Le progrès génétique disculpé




Agronomes et économistes n’attribuent pas cette stagnation des rendements à un changement de pratiques des agriculteurs. Stagnation des rendements et tassement de l’utilisation des engrais et des pesticides sont allés de pair. Selon les généticiens, il n’y aurait pas de baisse du progrès génétique, notamment pour le blé. L’argument le plus souvent avancé est celui des effets du changement climatique, avec des épisodes météorologiques défavorables à la culture du blé tendre « très sensible à la variabilité des températures ». Observateurs et scientifiques évoquent également le raccourcissement des cycles de rotation et l’augmentation de la culture de colza « générant un recours plus important aux pesticides ». Selon l’Inra, « l’hypothèse d’une rupture du progrès technique peut donc être admise en France qui serait pénalisée par sa spécialisation dans des cultures fragiles et exigeantes en intrants (blé tendre, colza) ». Quant à l’hypothèse selon laquelle les contraintes liées à l’environnement et à la santé publique expliqueraient la perte de compétitivité de l’agroalimentaire français, l’Inra considère que leur poids est assez faible pour expliquer un ralentissement des gains de productivité. Du moins en production végétale.
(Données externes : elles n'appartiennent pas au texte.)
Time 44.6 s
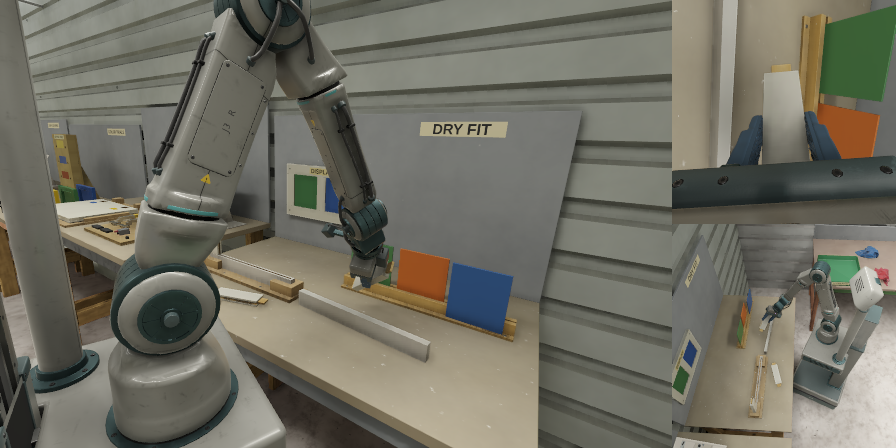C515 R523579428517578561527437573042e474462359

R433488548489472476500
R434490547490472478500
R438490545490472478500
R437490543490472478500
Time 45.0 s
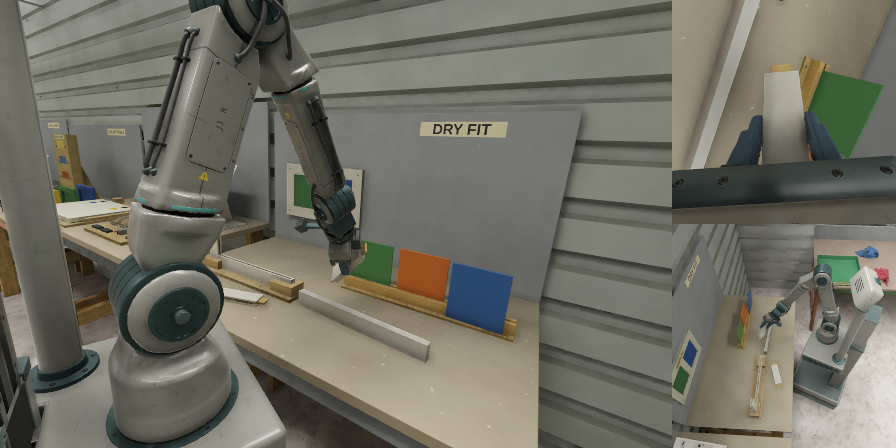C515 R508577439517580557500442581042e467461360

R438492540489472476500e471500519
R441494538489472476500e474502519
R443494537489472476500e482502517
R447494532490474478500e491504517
L’Institut de recherche est plus nuancé pour les productions animales. « La mise aux normes des bâtiments d’élevage, l’instauration de conditions sur l’épandage ou l’identification des animaux ont sans doute généré des coûts qui peuvent être la source de la détérioration de la productivité des consommations intermédiaires et du capital ». Même observation pour les industries agricoles et alimentaires. La détérioration de la productivité dans les industries de la viande est sans doute imputable, pour une part, aux mesures instaurées après la crise de la vache folle et les différentes crises sanitaires.